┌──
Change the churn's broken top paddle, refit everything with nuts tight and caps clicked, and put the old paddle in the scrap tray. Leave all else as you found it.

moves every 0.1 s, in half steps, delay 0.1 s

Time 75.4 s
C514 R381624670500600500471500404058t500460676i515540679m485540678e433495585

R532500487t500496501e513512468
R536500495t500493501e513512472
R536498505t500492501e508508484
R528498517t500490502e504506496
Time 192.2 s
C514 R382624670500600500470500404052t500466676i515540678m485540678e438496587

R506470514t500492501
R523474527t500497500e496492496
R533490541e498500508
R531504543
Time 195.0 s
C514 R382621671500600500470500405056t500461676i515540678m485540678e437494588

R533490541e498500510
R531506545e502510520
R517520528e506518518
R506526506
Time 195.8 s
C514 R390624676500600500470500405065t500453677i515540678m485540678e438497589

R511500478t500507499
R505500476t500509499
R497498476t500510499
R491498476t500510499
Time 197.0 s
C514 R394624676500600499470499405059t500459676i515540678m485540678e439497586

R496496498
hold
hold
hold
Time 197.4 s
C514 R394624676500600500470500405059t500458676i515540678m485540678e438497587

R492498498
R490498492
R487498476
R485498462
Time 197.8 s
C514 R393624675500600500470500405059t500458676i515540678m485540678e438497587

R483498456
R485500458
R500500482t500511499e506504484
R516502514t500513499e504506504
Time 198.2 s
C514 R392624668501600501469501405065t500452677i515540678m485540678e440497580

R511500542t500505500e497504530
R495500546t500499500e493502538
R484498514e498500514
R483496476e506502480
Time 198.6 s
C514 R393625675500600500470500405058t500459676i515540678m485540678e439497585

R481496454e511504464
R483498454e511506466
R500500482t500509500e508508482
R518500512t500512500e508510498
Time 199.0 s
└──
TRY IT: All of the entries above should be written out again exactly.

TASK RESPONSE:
Change the churn's broken top paddle, refit everything with nuts tight and caps clicked, and put the old paddle in the scrap tray. Leave all else as you found it.

moves every 0.1 s, in half steps, delay 0.1 s

Time 75.4 s
C514 R381624670500600500471500404058t500460676i515540679m485540678e433495585

R532500487t500496501e513512468
R536500495t500493501e513512472
R536498505t500492501e508508484
R528498517t500490502e504506496
Time 192.2 s
C514 R382624670500600500470500404052t500466676i515540678m485540678e438496587

R506470514t500492501
R523474527t500497500e496492496
R533490541e498500508
R531504543
Time 195.0 s
C514 R382621671500600500470500405056t500461676i515540678m485540678e437494588

R533490541e498500510
R531506545e502510520
R517520528e506518518
R506526506
Time 195.8 s
C514 R390624676500600500470500405065t500453677i515540678m485540678e438497589

R511500478t500507499
R505500476t500509499
R497498476t500510499
R491498476t500510499
Time 197.0 s
C514 R394624676500600499470499405059t500459676i515540678m485540678e439497586

R496496498
hold
hold
hold
Time 197.4 s
C514 R394624676500600500470500405059t500458676i515540678m485540678e438497587

R492498498
R490498492
R487498476
R485498462
Time 197.8 s
C514 R393624675500600500470500405059t500458676i515540678m485540678e438497587

R483498456
R485500458
R500500482t500511499e506504484
R516502514t500513499e504506504
Time 198.2 s
C514 R392624668501600501469501405065t500452677i515540678m485540678e440497580

R511500542t500505500e497504530
R495500546t500499500e493502538
R484498514e498500514
R483496476e506502480
Time 198.6 s
C514 R393625675500600500470500405058t500459676i515540678m485540678e439497585

R481496454e511504464
R483498454e511506466
R500500482t500509500e508508482
R518500512t500512500e508510498
Time 199.0 s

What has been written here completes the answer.